I don't know if this distribution is consistent with clusters of dead stars (the Forest Lawn Distribution?)

Re: Milky Way Appears to be Void of Dark Matter

Wed May 02, 2012 5:07 pm

Inspector_Clouseau wrote:Maybe it's patchy. Like clusters of dead brown-dwarf stars. Ordinary matter that's just too dim to show up on our detectors.

The presence of that much ordinary matter would change the relative abundances of the light nuclei from what we observe them to be. While there may be some baryonic dark matter out there, it can't be enough to explain the observations.

Re: Milky Way Appears to be Void of Dark Matter

Wed May 02, 2012 5:38 pm

Physicist wrote:
Inspector_Clouseau wrote:Maybe it's patchy. Like clusters of dead brown-dwarf stars. Ordinary matter that's just too dim to show up on our detectors.

The presence of that much ordinary matter would change the relative abundances of the light nuclei from what we observe them to be. While there may be some baryonic dark matter out there, it can't be enough to explain the observations.


Which would be a greater departure from the present level of understanding: discovery of some more baryonic matter that we just haven't observed in the past, which would force adjustment of our rankings of the relative abundances of the elements, or, discovery of the same amount of mass but in some previously unknown, non-baryonic form? I realize that either discovery would probably drive some re-thinking, I'm just wondering which would be the more major shift, in terms of overall disruption of previous understanding.

Re: Milky Way Appears to be Void of Dark Matter

Wed May 02, 2012 6:29 pm

Inspector_Clouseau wrote:Which would be a greater departure from the present level of understanding: discovery of some more baryonic matter that we just haven't observed in the past, which would force adjustment of our rankings of the relative abundances of the elements, or, discovery of the same amount of mass but in some previously unknown, non-baryonic form? I realize that either discovery would probably drive some re-thinking, I'm just wondering which would be the more major shift, in terms of overall disruption of previous understanding.

We can't adjust our rankings of the abundances of the elements. We measure those, and they rule out the hypothesis that dark matter is baryonic. It's not close; it's off by many sigma. You'd pretty much have to overthrow quantum mechanics to make it fit. Alternatively, you could overthrow General Relativity, and say that gravity simply behaves as if there's more mass than there really is. Ah, but then you wouldn't be able to explain this new measurement, which gets back to my first point.

It's not much of a stretch to imagine a particle we are as yet unable to detect. We've been there before: neutrinos come immediately to mind. (Turns out they have mass, too, but not all of their properties are consistent with what we know about dark matter.) It's not out of the question that dark matter could either be explained by an undiscovered Standard Model particle (e.g. the axion from quantum chromodynamics) or by a simple extension to the Standard Model (e.g. the lightest supersymmetric particle, which should be stable and very hard to detect).

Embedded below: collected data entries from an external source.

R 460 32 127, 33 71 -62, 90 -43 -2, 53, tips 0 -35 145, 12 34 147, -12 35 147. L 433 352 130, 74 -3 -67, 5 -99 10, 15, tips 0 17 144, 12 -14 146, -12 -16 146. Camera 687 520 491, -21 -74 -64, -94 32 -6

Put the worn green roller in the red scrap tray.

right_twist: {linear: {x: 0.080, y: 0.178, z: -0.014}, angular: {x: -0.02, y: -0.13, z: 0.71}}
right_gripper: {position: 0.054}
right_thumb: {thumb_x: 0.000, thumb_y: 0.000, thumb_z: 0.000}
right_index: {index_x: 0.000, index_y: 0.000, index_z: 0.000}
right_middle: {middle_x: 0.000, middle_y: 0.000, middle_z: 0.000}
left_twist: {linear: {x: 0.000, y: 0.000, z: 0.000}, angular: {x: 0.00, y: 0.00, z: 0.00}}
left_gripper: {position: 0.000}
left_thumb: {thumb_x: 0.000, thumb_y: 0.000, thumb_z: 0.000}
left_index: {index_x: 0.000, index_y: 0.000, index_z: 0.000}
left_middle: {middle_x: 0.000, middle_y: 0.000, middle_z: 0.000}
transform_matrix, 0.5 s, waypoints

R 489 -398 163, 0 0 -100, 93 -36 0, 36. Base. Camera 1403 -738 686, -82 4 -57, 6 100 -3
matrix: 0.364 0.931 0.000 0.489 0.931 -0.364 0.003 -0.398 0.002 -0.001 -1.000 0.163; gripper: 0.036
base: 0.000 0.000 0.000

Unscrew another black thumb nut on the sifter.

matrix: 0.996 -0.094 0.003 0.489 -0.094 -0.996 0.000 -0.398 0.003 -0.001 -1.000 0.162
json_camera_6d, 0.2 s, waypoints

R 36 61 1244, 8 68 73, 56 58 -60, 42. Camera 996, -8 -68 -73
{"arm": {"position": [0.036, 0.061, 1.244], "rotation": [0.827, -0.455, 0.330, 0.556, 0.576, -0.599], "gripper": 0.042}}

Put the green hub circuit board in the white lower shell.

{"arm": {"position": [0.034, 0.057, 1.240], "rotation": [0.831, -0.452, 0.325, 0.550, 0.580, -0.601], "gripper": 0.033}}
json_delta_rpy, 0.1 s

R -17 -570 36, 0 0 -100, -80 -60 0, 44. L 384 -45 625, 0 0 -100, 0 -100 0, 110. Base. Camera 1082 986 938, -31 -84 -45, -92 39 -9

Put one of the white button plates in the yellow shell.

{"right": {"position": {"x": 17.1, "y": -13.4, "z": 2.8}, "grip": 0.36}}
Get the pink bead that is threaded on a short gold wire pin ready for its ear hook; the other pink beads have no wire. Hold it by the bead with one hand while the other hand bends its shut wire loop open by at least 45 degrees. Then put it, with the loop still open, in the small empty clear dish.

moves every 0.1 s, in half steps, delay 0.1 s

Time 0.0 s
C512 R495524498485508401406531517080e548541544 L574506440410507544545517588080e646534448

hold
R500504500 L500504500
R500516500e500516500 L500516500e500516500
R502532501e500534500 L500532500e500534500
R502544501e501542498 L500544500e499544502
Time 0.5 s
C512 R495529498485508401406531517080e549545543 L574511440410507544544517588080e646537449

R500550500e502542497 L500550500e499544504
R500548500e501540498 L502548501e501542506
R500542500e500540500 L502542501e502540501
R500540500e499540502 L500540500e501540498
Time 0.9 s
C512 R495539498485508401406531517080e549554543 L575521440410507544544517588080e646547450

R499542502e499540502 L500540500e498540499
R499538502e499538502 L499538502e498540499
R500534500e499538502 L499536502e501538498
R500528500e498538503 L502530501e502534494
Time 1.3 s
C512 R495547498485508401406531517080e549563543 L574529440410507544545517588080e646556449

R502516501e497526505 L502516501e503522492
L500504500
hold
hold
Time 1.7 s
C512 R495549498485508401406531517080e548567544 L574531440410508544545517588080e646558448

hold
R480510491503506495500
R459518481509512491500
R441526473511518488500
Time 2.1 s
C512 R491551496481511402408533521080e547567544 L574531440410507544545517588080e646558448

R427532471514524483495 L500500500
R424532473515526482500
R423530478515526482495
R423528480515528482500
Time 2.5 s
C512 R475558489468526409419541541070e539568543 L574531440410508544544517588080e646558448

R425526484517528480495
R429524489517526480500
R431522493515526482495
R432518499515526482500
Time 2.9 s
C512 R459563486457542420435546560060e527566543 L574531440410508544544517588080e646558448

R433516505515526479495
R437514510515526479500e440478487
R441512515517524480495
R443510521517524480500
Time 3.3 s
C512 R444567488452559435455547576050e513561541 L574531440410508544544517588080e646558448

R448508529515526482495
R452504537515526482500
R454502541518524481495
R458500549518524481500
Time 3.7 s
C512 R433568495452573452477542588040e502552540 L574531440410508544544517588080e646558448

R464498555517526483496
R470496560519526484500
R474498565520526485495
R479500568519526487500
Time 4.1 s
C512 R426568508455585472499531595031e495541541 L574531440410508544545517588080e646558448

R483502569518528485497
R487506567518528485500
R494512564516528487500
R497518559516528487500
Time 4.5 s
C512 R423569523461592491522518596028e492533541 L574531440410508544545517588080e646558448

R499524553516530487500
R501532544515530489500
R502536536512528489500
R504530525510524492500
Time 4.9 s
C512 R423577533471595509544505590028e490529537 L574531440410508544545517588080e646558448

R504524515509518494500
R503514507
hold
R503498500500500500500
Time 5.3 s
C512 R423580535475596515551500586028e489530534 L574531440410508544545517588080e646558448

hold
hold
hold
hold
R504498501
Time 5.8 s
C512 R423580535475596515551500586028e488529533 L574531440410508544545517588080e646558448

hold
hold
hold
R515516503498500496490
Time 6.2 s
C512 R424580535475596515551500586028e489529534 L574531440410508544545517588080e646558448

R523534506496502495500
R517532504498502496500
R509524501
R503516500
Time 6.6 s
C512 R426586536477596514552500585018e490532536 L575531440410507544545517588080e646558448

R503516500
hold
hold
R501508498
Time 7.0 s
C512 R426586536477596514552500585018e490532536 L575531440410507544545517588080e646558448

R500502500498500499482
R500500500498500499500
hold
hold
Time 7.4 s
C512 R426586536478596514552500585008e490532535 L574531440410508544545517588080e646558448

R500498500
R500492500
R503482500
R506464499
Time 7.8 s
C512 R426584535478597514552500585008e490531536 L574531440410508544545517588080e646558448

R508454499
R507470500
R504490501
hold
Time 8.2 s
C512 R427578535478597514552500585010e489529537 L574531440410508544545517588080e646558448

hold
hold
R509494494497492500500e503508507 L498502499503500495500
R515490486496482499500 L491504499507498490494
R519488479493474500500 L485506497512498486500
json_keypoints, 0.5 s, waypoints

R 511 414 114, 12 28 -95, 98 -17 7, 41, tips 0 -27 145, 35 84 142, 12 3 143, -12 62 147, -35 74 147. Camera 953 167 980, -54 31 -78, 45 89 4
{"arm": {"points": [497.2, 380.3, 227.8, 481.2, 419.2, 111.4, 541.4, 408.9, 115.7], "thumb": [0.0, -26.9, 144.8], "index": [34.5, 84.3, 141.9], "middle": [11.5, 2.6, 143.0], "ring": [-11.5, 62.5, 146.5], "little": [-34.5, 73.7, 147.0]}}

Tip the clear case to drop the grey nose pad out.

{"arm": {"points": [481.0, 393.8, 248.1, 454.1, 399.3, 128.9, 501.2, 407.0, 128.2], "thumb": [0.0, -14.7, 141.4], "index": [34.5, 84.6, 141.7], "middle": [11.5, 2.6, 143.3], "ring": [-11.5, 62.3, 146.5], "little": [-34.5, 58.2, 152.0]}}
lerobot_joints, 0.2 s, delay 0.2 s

Fifty years from now, the histories of particle physics will make it look like we knew what dark matter was all along, but simply had a hard time proving what everybody suspected. (Similarly, current histories of particle physics make it seem as if quantum field theory was the main current of the theory of particle physics from the 40's to the 70's, glossing over the fact that other models were overwhelmingly more popular until the "November Revolution" of 1974.)